Prof. D'Anieri stressed institutional changes and listed three such changes that Ukraine is undergoing, partly as a result of the Orange Revolution and partly as a result of other changes that were already under way: 1) the shift to a parliamentary system from a presidential system; b) the shift to a fully proportional electoral system from a mixed one; and c) the shift to an imperative mandate which means that a seat in Parliament belongs not to the candidate but to the party. These three institutional shifts will take Ukraine away from a winner-take-all system. "Those three changes are making Ukrainian politics similar to an idealized norm of Western European politics and to the politics of the more successful post-communist democracies," he explained.

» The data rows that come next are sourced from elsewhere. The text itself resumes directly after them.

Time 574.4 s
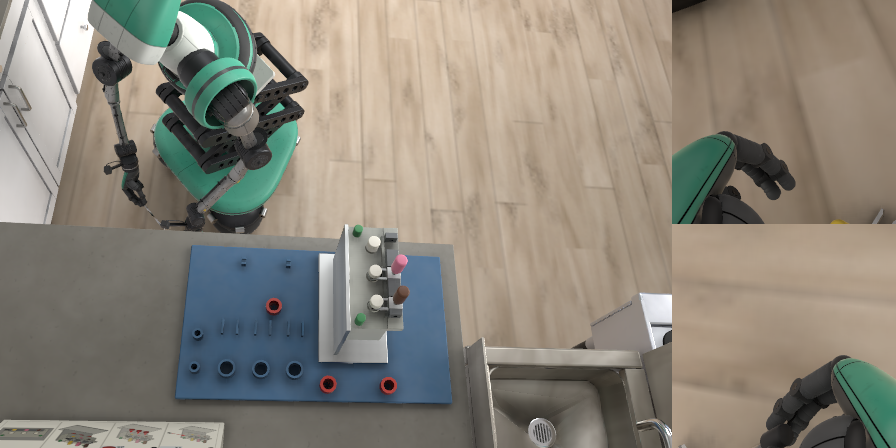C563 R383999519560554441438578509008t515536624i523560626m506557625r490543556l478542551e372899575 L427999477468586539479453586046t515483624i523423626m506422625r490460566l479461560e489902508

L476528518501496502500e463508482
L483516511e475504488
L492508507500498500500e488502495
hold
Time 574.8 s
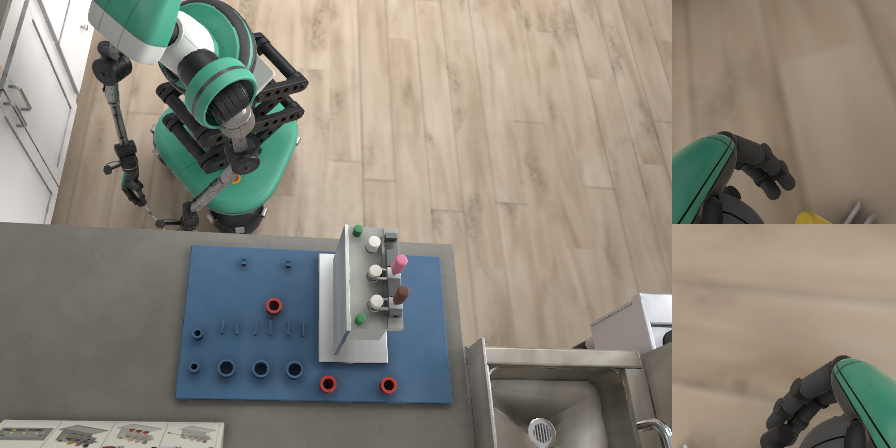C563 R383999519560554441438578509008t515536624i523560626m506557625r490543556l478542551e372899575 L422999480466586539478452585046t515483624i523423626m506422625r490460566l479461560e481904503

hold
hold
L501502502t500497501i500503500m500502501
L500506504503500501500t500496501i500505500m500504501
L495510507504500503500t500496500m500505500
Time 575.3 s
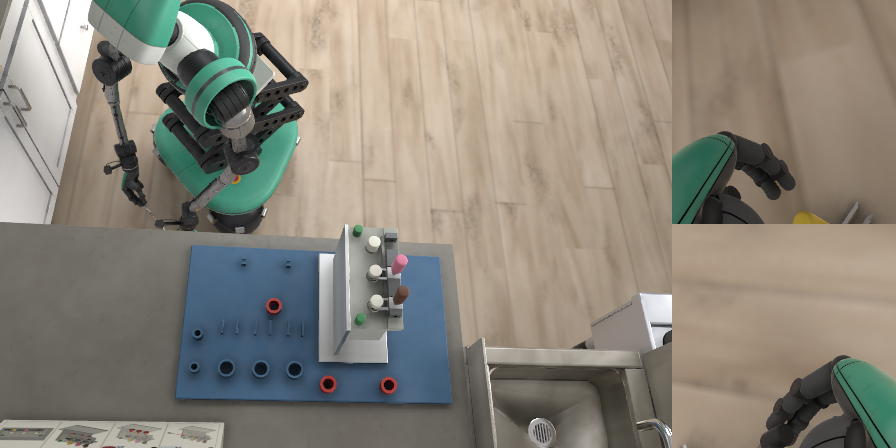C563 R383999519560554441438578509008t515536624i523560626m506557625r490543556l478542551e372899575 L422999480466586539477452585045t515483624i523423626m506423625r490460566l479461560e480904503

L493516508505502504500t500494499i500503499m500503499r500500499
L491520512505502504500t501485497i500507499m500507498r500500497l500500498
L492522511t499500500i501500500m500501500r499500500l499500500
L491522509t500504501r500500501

How is this going to affect Ukrainian politics? There will be a shift of center stage to the battle to forge a majority in the Verkhovna Rada. Secondly, with the parliamentary elections next year, the focus will shift to forming and building real parties, blocs of parties, developing candidate lists, etc. "In the next year, Mr. Yushchenko will have all the incentive in the world to go after Mr. Kuchma's machine that has been built up. It will be interesting to see what tactics he uses as he will have a lot of power at his disposal," Prof. d'Anieri concluded.

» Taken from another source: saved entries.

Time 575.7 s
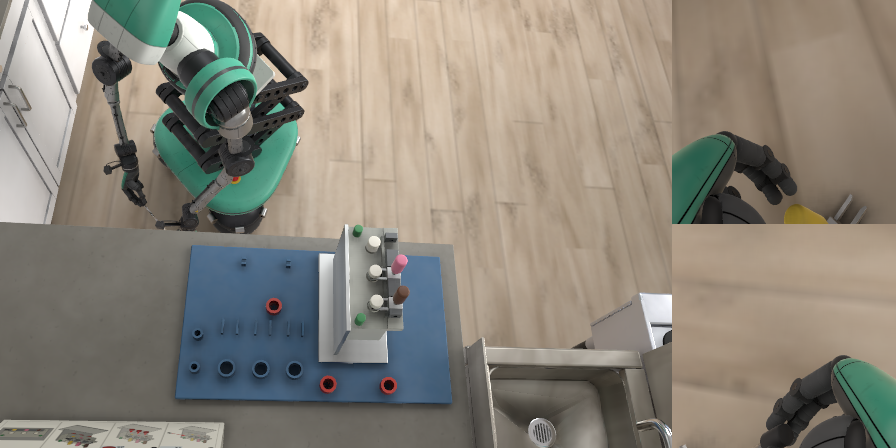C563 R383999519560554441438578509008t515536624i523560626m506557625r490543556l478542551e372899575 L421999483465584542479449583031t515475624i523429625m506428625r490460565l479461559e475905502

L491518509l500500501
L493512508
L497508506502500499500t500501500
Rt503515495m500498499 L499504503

Prof. McFaul called the Orange Revolution "the event of the decade" and pointed out some of the features it shared with Serbia in 2000 and Georgia in 2003. The key common feature was what he called "the breakthrough democratic election" - all three showed how an election can be a focal point for a real political breakthrough. In the case of Ukraine, the important factor about the election was the creation of the perception of a falsified election and the ability to get that information out fast. It was the perception that Mr. Yushchenko had really won the election that got the people out and mobilized the crowd in the capital.

Does Russia have characteristics for such a revolution? Absolutely not, said Prof. McFaul. There are divisions within the elite in Moscow, the leader is becoming increasingly unpopular, there is no unity of the democratic forces and, because of the absence of a civil society, there is no ability to show a falsified election or communicate a falsified vote. Prof. McFaul added: "I can't tell you how many conversations I've had with Russians since the Orange Revolution that they had thought everything was stable in the region. But now it's been three in a row, Russia backed all three of the losers."

During the discussion, Prof. Olya Andriewska of Trent University questioned the use of the term "revolution," saying that it was premature, as whether there will be substantial changes in Ukraine is still to be seen. Prof. Orest Subtelny (York University) disagreed and called what had occurred "paradigm shifts." The first paradigm was the fact that Russians have always seen the empire in terms of family - you're stuck together forever, you can't just pack up and leave and you have obligations to each other. Now it has been shown that parts of this "family" merely want to be neighbors - to live in harmony but have no obligations toward each other. Secondly, Russians have assumed that all "big ideas" came from Moscow. Now we have something - the people demanding democracy and taking control - that originated in Ukraine, and Russians are finding this comedown hard to take.